At the back of the truck shop were axles and trucks in various states of disassembly and repair, lined up on broad-gauge tracks stretching to the far doors, representing what looked like enough wheels to serve dozens of cars and multiple complete trainsets.
We didn't get to see the mountain of paperwork that each repair generates, tracking everything done to every part across its operating history, following the parts as old rolling stock is retired and stripped for parts to keep the remaining legacy fleet running while waiting for all of the new D- and E-stock trains to come into service.
The last thing I saw on my way out of the maintenance complex was a room full of electric motors in various states of disassembly and repair, each sitting on their own stand waiting for the maintenance workers to return to put them back together and mount them on the bogies across the hall and return them to revenue service.

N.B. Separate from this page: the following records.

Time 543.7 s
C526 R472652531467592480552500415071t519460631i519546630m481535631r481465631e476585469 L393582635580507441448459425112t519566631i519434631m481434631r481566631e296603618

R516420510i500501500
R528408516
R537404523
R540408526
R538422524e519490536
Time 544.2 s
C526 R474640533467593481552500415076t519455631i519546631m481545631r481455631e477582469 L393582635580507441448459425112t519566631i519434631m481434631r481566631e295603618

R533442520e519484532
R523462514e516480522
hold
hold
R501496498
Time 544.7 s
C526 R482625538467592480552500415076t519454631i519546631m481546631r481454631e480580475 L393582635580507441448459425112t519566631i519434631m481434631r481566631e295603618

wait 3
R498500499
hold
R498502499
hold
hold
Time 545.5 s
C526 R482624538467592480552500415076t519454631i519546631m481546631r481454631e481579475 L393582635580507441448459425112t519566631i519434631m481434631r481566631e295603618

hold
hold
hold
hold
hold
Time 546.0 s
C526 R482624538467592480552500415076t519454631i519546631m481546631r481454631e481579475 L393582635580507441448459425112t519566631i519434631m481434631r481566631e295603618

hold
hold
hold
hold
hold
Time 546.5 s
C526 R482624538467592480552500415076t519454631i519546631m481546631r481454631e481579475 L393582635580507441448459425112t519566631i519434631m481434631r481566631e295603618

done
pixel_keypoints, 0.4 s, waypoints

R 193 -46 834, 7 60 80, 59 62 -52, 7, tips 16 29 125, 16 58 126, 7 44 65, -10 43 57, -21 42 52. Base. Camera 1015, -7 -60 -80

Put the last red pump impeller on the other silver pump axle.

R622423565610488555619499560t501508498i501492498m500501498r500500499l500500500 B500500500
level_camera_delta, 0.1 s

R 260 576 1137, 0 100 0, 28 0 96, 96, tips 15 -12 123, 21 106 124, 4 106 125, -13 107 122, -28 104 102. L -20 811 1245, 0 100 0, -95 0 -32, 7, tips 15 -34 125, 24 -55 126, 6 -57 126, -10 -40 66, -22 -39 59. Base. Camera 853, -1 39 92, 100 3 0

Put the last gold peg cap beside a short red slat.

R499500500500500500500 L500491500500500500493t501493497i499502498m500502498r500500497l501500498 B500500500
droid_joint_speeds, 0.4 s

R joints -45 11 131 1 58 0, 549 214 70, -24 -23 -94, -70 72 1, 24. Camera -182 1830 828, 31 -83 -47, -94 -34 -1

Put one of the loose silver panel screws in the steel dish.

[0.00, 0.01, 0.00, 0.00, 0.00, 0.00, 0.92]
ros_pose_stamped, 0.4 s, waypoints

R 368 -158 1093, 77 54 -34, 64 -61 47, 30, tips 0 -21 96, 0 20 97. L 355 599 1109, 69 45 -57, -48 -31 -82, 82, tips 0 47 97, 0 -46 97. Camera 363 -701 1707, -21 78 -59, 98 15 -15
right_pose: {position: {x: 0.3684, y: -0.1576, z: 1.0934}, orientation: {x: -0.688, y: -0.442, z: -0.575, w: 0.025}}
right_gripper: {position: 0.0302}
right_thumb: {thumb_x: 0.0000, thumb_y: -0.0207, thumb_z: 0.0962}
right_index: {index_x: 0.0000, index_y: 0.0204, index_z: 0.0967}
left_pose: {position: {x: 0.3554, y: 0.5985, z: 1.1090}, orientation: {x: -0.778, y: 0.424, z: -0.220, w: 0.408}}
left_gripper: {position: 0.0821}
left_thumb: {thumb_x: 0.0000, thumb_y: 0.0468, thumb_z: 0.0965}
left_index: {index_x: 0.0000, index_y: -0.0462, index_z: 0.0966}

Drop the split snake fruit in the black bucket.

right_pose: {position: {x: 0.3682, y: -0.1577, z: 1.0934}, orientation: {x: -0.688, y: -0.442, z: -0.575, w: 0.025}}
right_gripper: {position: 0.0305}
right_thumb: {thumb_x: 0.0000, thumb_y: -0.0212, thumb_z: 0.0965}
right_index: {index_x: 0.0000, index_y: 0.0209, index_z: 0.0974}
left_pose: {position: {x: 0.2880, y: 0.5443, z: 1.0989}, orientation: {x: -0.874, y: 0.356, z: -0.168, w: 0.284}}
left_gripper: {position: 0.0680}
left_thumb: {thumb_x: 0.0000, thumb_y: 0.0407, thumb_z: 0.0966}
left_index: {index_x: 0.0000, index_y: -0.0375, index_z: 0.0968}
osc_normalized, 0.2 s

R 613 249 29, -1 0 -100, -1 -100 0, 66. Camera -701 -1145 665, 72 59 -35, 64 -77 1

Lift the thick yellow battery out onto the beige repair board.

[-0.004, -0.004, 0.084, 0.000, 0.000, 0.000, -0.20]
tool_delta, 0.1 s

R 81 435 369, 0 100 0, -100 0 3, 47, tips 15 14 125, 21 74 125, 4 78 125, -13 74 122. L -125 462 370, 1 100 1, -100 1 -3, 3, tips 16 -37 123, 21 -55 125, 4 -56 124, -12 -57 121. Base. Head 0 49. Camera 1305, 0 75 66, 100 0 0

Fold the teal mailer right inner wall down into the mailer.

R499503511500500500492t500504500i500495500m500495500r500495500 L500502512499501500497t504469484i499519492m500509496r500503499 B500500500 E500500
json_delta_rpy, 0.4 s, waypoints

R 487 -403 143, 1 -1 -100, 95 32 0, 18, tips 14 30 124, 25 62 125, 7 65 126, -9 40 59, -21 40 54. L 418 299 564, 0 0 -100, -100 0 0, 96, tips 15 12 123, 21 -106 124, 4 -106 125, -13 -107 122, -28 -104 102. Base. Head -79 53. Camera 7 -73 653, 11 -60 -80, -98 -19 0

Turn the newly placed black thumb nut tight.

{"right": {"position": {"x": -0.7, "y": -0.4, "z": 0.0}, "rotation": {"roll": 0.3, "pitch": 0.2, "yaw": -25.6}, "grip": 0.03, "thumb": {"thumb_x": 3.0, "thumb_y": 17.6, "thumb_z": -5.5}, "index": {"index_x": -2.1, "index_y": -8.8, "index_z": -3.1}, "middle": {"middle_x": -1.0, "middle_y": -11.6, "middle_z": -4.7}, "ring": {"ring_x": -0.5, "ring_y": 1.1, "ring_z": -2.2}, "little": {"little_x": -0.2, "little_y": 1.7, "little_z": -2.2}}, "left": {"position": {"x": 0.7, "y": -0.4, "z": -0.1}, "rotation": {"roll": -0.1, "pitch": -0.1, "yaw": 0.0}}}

We stopped on the north side of the maintenance complex for a presentation about the planned next phases of the site. (This was the sales pitch of the board meeting: BART is trying to get environmental approvals to build a fleet maintenance facility and additional storage yard to service the new, expanded fleet they're putting into service.) One of the objectives of the new fleet maintenance facility is to start regular inspections of all rolling stock; apparently BART never quite got around to setting up regular inspections for the legacy fleet, preferring to run the cars into the ground and send them to the shop only once they started exhibiting problems in service. (This explains the less-than-stellar reliability of the legacy fleet when I lived in San Francisco and rode BART every day. By that time BART had begun to invest in maintenance and reliability, but that investment is only beginning to pay off.)
We walked outside the building back in the direction we'd come. I was amused to see the sign reading "truck shop", which didn't mean cargo-carrying road vehicles; BART calls that its "rubber fleet", to distinguish it from its regular (revenue) fleet and its non-revenue fleet.
At the southern end of the building, between the two-car new-fleet trainset (D-stock driving-cab car 3159, and E-stock passenger car 4066) and the rail-grinding engineering cars, the board gave its final remarks, and opened the floor one more time for public comment, with the promise of brief answers from the relevant BART officials present. (Only one of the public comments was the sort of rambling barely-coherent comment I feared when I heard "public comment"; the rest were more interesting comments and questions about BART's operations.)
Then the meeting wrapped up and I went to look at the driving-cab end of D-stock car 3159 sitting on the level crossing in front of the building. (Now that I look at this picture I don't see an obvious third rail to power the EMU; if one exists it must be hidden by the barricade at the very end of the second car in the picture below. The other possibility is that they towed the trainset here for the tour, and they had to tow it back to the nearest third rail to return the cars to the yard.) I've seen and ridden on D-stock trains in service, but I haven't had the opportunity to stand in front of one at ground level on the same tracks and look up into the windows of its driving cab.
I dropped by the rail grinder engineering trains, then headed back to catch the shuttle bus back to South Hayward Station. I'd seen the inside of BART's newest maintenance complex in its first public tour
I grabbed lunch at a small taqueria in Hayward (they called my order number in Spanish, which seemed like a good sign), then headed across the bay to my office in Mountain View for a couple of hours.